There's a lot of active development in the shell convenience function space at the moment, including my shell_command, Vinay Sajip's sarge, Kenneth Reitz's envoy and the possibility of doing something inspired by Julia's approach to this problem.

I'm not convinced enough that shell_command gets the security trade-offs right to push for this in the two months we have left before 3.3b1 (plus I have other things I want to work on). In the meantime, "pip install shell_command" is fairly straightforward (or similar for sarge, envoy or one of the other shell helper libraries).

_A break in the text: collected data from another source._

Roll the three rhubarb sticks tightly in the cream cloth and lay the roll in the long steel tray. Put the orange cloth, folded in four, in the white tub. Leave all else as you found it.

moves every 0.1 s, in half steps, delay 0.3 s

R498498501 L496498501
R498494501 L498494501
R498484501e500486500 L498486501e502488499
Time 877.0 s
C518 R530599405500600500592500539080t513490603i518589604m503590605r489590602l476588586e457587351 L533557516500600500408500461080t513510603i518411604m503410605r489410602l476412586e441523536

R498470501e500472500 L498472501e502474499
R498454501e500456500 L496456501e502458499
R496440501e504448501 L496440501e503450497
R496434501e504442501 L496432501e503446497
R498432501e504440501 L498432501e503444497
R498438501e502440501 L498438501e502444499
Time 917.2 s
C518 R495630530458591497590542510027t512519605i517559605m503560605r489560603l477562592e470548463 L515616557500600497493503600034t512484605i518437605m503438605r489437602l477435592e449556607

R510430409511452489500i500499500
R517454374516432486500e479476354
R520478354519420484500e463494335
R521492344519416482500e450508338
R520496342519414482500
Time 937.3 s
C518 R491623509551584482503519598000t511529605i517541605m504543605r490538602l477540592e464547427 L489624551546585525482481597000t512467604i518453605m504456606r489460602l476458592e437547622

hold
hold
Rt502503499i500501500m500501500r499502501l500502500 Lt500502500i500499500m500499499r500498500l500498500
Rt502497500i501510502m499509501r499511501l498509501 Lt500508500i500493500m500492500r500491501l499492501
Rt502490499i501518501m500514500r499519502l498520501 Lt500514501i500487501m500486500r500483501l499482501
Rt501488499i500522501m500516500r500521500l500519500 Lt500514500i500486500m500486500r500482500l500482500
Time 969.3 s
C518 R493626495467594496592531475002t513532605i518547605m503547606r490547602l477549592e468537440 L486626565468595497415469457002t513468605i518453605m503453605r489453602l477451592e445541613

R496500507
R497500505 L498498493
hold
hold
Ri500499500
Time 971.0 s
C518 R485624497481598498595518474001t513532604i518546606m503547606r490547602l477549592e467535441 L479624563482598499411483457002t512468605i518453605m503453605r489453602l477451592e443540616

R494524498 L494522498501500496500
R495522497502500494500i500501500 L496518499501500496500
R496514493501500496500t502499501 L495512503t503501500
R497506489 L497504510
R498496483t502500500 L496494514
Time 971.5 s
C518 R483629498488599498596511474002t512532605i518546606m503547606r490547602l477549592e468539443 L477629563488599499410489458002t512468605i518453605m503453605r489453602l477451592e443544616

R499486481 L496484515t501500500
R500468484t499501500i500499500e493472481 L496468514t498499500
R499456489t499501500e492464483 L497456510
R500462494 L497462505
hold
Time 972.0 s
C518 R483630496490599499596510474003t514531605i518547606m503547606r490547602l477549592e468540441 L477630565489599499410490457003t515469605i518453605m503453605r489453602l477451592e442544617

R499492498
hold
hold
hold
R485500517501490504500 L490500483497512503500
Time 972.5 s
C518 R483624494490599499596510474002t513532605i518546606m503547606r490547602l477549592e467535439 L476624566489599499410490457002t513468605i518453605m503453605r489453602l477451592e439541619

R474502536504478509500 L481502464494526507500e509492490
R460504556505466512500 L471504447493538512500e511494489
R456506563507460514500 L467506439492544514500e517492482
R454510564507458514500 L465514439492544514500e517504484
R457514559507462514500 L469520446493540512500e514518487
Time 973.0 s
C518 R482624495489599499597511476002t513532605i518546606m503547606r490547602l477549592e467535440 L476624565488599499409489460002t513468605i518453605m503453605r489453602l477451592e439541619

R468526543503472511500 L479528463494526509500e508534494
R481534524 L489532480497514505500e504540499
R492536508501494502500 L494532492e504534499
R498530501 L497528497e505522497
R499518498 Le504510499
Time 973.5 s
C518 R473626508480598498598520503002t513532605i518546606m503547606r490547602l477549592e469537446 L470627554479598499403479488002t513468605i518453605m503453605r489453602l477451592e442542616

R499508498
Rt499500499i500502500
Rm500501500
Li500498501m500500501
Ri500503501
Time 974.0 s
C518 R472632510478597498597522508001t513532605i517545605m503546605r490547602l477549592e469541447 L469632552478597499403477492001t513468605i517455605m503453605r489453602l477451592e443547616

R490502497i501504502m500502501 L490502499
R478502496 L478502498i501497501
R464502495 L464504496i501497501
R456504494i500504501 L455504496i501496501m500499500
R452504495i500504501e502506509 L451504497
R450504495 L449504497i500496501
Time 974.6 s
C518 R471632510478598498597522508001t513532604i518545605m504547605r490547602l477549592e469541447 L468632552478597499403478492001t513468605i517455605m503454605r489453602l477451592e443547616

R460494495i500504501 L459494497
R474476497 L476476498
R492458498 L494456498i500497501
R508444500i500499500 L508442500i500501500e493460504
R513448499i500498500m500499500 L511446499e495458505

Even more libraries in this vein:
http://plumbum.readthedocs.org/en/latest/
http://amoffat.github.com/sh/

There's also https://pypi.python.org/pypi/sarge

One other thing I *often* want to do when scripting commands is to capture output, but provide some form of "progress" reporting (something like a dot per line of output, usually). That's annoyingly verbose with subprocess.

Having reviewed this issue, I don't see any point to leaving it open. If any additional shell command helpers are added to the stdlib, it should be an ab-initio discussion based on what exists in the field, and start on python-ideas. But given current sentiments about the stdlib, I doubt this is something we are likely to do in any case.